武田薬品工業株式会社の野上真宏博士、慶應義塾大学医学部生理学教室の岡野栄之教授、新潟大学大学院医歯学総合研究科脳機能形態学分野の矢野真人准教授、東北大学大学院医学系研究科神経内科の青木正志教授らの共同研究チームは、産学連携共同研究の一環である武田薬品工業株式会社湘南インキュベーションラボプロジェクトにおいて、iBRN法と名付けた、iPS細胞由来神経細胞とスーパーコンピュータを駆使したベイジアンネットワーク解析手法を用いて、家族性筋萎縮性側索硬化症(ALS)を分子レベルで解析し、病態に重要なRNA発現のネットワークで中心的な役割を果たすハブ遺伝子群の発見に成功しました。
ALSは筋萎縮と筋力低下を主症状とした運動ニューロンが選択的に侵される神経変性疾患で、その病態進行は極めて早く、有効な治療法が少ない指定難病です。本研究グループは、健常者および家族性ALSの中でもFUS遺伝子に変異を持つ患者から得たiPS細胞由来運動ニューロンの分化段階を含む60種類の細胞のトランスクリプトーム情報を基に、ベイジアンネットワーク解析を実施し、病態に関与する3つのハブ遺伝子として、PRKDC、miR-125b-5p、TIMELESSを同定しました。
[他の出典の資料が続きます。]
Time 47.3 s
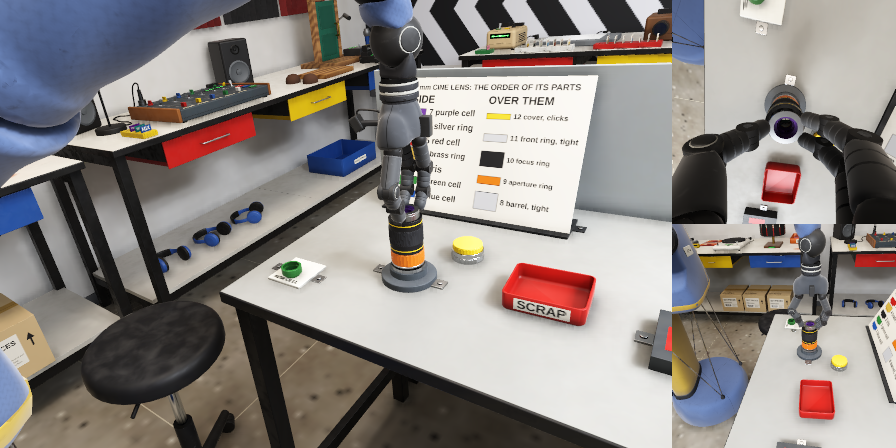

さらに、これらの3遺伝子に関して、PRKDCの活性は、ALSの原因遺伝子であるFUS蛋白質の異常局在に関わる事、また、miR-125b-5p-TIMELESSの分子経路は、神経変性の分子病因であるDNA損傷を引き起こす事を、細胞モデルを用いて実証しました。以上、本研究により確立したiBRN法は、神経変性疾患に対する分子病因の探索に有効性を示すと共に、幅広い原因不明な疾患の分子病因の解明へ新しい研究戦略を示唆するものです。
本研究成果は、2021年4月20日(米国西海岸時間)に、『Neurobiology of Disease』のオンライン版に掲載されました。